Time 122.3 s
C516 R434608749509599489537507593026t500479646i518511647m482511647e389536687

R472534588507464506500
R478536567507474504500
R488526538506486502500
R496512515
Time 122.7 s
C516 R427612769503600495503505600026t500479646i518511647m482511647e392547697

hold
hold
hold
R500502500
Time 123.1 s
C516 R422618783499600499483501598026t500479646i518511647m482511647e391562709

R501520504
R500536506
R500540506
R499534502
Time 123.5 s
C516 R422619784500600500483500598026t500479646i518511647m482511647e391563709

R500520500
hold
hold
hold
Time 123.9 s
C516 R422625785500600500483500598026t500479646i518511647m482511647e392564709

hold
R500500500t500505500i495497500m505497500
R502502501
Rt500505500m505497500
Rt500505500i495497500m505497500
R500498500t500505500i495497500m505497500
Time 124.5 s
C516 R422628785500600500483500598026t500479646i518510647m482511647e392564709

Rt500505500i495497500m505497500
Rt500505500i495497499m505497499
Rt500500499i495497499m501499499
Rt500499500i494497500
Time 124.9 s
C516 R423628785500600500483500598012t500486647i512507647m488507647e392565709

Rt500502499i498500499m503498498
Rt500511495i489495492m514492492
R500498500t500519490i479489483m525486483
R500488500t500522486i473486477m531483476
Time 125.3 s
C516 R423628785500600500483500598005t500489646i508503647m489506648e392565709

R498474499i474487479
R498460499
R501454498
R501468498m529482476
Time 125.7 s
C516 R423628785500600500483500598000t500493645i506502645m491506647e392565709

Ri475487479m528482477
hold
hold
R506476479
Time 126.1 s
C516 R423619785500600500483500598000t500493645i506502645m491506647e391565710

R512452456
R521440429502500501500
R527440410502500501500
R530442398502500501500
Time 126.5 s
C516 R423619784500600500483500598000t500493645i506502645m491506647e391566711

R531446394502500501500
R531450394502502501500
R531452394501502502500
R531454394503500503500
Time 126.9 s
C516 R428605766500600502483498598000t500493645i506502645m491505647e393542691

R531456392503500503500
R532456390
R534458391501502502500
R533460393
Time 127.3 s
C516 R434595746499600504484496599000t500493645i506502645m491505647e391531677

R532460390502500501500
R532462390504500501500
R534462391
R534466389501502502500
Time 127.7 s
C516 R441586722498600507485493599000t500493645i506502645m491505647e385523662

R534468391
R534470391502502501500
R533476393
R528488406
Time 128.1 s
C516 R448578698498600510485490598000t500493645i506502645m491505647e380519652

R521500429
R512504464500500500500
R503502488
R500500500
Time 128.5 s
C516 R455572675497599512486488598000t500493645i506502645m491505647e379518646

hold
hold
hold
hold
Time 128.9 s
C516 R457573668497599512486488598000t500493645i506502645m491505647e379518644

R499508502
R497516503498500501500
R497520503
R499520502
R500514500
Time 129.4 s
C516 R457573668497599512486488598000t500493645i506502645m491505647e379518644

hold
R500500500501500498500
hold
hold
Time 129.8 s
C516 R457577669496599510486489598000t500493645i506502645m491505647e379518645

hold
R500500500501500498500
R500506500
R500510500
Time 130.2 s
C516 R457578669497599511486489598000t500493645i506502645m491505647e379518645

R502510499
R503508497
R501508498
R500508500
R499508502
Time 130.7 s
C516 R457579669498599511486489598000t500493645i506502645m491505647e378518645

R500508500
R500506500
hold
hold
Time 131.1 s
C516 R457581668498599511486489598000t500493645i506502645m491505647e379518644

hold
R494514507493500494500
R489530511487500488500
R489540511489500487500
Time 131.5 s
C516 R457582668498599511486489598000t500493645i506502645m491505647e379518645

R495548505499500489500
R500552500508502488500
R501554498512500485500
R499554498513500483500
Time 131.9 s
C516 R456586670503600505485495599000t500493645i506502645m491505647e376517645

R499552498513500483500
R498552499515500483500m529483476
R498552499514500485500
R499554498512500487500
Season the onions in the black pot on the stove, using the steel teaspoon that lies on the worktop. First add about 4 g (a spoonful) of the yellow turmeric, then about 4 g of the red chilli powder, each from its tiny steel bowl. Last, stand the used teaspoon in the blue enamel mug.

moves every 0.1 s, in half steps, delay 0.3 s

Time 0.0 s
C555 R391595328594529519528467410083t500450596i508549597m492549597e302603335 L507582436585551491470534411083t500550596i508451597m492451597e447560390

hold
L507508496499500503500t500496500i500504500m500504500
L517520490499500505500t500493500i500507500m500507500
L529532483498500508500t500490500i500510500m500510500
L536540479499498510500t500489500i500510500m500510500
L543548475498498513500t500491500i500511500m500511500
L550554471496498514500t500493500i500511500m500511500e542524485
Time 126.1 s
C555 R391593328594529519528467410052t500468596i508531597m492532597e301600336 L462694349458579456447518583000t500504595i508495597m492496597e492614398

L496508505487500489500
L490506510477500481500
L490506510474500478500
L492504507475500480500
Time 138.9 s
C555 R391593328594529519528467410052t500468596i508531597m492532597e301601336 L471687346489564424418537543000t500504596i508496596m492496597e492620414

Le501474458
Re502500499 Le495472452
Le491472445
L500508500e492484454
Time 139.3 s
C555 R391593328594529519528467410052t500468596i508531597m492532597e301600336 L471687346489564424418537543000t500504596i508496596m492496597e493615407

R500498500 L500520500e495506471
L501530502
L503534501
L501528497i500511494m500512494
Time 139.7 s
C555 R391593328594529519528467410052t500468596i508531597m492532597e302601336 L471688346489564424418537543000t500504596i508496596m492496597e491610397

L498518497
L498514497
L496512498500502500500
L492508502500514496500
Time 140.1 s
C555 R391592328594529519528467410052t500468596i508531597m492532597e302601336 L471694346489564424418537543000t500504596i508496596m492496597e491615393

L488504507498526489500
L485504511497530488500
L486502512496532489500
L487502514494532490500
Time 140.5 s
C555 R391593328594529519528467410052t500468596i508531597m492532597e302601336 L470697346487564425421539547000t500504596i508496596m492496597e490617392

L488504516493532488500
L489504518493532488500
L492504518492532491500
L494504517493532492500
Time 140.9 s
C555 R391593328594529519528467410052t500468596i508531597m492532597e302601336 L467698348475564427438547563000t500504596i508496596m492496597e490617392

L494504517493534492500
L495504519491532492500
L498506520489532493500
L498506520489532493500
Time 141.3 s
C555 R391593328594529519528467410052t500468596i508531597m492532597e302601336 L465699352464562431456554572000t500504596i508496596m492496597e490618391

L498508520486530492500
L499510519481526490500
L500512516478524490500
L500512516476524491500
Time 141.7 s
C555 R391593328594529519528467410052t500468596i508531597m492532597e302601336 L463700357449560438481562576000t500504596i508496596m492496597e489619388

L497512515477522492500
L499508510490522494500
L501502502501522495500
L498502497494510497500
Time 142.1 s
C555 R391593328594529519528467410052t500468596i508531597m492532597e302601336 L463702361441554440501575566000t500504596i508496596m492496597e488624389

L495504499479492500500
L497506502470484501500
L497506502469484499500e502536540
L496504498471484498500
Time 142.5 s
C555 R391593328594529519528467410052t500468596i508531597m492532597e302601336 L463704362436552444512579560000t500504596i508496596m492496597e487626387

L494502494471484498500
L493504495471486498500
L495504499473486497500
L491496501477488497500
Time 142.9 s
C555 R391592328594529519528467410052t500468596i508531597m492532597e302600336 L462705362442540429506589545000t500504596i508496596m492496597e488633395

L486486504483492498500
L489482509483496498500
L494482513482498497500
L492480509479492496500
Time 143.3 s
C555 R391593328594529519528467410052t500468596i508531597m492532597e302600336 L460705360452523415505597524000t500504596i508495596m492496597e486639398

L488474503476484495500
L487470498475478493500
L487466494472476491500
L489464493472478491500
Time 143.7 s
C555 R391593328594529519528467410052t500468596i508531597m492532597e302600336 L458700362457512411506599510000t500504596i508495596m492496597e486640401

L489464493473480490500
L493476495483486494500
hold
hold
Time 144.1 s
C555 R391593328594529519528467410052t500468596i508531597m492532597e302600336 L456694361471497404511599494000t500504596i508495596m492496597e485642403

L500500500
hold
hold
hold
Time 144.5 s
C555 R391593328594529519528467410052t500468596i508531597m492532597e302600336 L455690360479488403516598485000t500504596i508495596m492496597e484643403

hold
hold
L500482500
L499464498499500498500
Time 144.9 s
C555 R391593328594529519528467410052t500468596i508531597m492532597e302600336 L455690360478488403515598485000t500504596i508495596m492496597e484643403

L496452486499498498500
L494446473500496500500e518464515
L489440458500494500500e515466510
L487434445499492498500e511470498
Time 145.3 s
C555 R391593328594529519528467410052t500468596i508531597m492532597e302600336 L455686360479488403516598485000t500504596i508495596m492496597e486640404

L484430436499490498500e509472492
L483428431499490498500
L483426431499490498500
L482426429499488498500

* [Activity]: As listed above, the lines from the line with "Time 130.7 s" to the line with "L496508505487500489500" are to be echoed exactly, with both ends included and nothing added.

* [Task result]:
Time 130.7 s
C516 R457579669498599511486489598000t500493645i506502645m491505647e378518645

R500508500
R500506500
hold
hold
Time 131.1 s
C516 R457581668498599511486489598000t500493645i506502645m491505647e379518644

hold
R494514507493500494500
R489530511487500488500
R489540511489500487500
Time 131.5 s
C516 R457582668498599511486489598000t500493645i506502645m491505647e379518645

R495548505499500489500
R500552500508502488500
R501554498512500485500
R499554498513500483500
Time 131.9 s
C516 R456586670503600505485495599000t500493645i506502645m491505647e376517645

R499552498513500483500
R498552499515500483500m529483476
R498552499514500485500
R499554498512500487500
Season the onions in the black pot on the stove, using the steel teaspoon that lies on the worktop. First add about 4 g (a spoonful) of the yellow turmeric, then about 4 g of the red chilli powder, each from its tiny steel bowl. Last, stand the used teaspoon in the blue enamel mug.

moves every 0.1 s, in half steps, delay 0.3 s

Time 0.0 s
C555 R391595328594529519528467410083t500450596i508549597m492549597e302603335 L507582436585551491470534411083t500550596i508451597m492451597e447560390

hold
L507508496499500503500t500496500i500504500m500504500
L517520490499500505500t500493500i500507500m500507500
L529532483498500508500t500490500i500510500m500510500
L536540479499498510500t500489500i500510500m500510500
L543548475498498513500t500491500i500511500m500511500
L550554471496498514500t500493500i500511500m500511500e542524485
Time 126.1 s
C555 R391593328594529519528467410052t500468596i508531597m492532597e301600336 L462694349458579456447518583000t500504595i508495597m492496597e492614398

L496508505487500489500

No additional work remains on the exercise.